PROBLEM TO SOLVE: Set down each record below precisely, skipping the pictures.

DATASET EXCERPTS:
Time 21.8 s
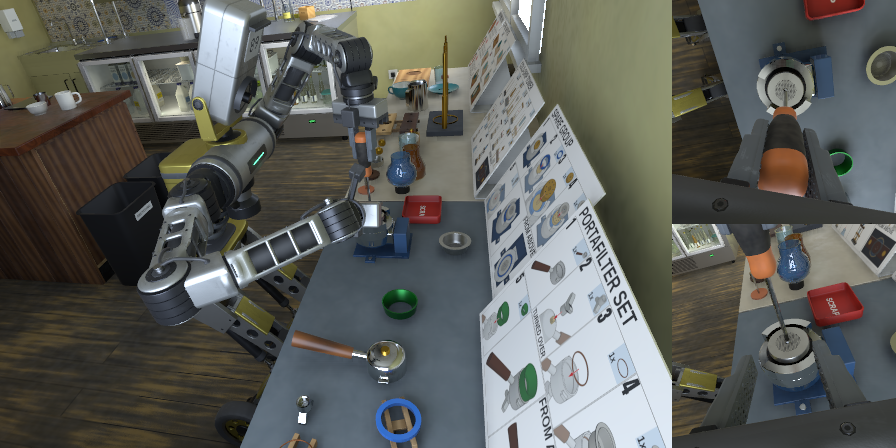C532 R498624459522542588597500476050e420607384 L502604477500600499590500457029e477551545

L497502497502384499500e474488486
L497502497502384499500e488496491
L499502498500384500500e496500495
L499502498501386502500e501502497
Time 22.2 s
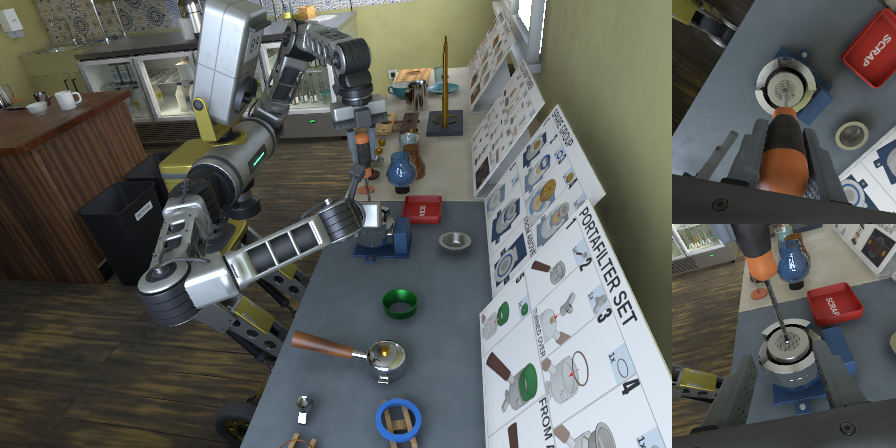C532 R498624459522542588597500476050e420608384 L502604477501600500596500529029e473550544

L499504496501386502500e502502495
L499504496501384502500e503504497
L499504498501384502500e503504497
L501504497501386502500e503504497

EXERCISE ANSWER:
Time 21.8 s
C532 R498624459522542588597500476050e420607384 L502604477500600499590500457029e477551545

L497502497502384499500e474488486
L497502497502384499500e488496491
L499502498500384500500e496500495
L499502498501386502500e501502497
Time 22.2 s
C532 R498624459522542588597500476050e420608384 L502604477501600500596500529029e473550544

L499504496501386502500e502502495
L499504496501384502500e503504497
L499504498501384502500e503504497
L501504497501386502500e503504497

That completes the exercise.